L’analyste Cheong Seong-Chang de l’Institut privé Sejong en Corée du Sud a déclaré qu’un verrouillage complet à Kaesong rendrait difficile la propagation d’une éventuelle épidémie de virus au-delà de la ville. Mais il a déclaré que les craintes de virus engloutiraient les dirigeants nord-coréens.
« L’angoisse et les craintes concernant la propagation du COVID-19 dans les dirigeants nord-coréens seraient beaucoup plus importantes que ce que des étrangers peuvent supposer grossièrement parce que le pays manque de kits de test et n’a pratiquement pas d’installations pour traiter les patients infectés par le virus », a déclaré Cheong.
La réunion du Politburo a également discuté de la « performance de la garde lâche » dans la zone frontalière où le patient présumé est passé en Corée du Nord, a déclaré KCNA.
Il a déclaré que Kim et d’autres dirigeants avaient été informés des résultats d’une enquête approfondie sur une unité militaire responsable du passage de la frontière et avaient discuté de l’administration d’une «punition sévère».
Plus de 33 000 Nord-Coréens ont fui vers la Corée du Sud au cours des 20 dernières années pour éviter la pauvreté et la répression politique, principalement via la Chine. Mais il est très inhabituel pour les réfugiés nord-coréens de retourner dans leur patrie pauvre et autoritaire en traversant la frontière intercoréenne jonchée de mines.
L’armée sud-coréenne a déclaré plus tard dimanche que son enquête sur les personnes qui avaient traversé la frontière nord-coréenne était réduite à une seule personne non identifiée. Un communiqué militaire a déclaré que les autorités examinaient les images enregistrées par des équipements de surveillance de première ligne, mais il n’a donné aucun détail supplémentaire. Certains observateurs ont déclaré que les autorités avaient probablement tenté de déterminer qui était porté disparu depuis la semaine dernière parmi les réfugiés nord-coréens en Corée du Sud, en particulier parmi ceux originaires de Kaesong.

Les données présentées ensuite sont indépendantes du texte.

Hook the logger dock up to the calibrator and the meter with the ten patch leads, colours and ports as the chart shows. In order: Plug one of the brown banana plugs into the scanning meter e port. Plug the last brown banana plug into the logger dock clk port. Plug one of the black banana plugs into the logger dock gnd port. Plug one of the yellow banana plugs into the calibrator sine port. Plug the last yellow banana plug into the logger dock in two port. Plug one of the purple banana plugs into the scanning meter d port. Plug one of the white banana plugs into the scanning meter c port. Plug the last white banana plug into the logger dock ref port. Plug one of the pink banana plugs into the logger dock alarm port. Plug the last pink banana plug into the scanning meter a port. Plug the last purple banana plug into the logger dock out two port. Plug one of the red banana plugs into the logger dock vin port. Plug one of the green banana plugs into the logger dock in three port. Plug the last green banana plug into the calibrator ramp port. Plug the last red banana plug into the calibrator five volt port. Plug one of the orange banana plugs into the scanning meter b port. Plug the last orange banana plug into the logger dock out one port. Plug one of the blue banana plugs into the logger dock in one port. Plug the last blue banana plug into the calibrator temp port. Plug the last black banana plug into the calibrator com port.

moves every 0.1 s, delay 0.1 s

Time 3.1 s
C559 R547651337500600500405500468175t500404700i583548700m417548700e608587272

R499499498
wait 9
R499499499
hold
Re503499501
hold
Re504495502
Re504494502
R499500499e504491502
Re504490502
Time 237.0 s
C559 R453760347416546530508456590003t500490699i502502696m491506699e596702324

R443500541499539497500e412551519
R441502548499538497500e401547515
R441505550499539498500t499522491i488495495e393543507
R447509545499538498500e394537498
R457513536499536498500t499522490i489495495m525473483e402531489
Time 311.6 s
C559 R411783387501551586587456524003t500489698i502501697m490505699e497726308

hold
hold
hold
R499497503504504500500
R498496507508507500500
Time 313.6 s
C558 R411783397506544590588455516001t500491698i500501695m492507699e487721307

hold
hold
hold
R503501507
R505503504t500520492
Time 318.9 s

« Le fait de blâmer un transfuge de retour présumé pour avoir introduit le COVID-19 dans le pays vise probablement à déplacer la responsabilité de la propagation du virus de Chine et de Pyongyang vers Séoul », a déclaré Leif-Eric Easley, professeur à l’Université Ewha de Séoul.
« Cela peut aussi être une tactique pour augmenter la pression diplomatique sur (la Corée du Sud) et essayer de dissuader davantage les Nord-Coréens de faire défection vers le Sud », a-t-il déclaré.
Cheong, cependant, a déclaré qu’il était peu probable que l’affirmation du Nord selon laquelle la personne traversant la frontière était fausse car elle ne pouvait pas punir sa propre unité militaire avec une annonce fabriquée. Il a déclaré que la Corée du Nord était peu susceptible de reprendre le dialogue et les échanges avec la Corée du Sud tant qu’elle ne serait pas convaincue de contenir une éventuelle épidémie de virus.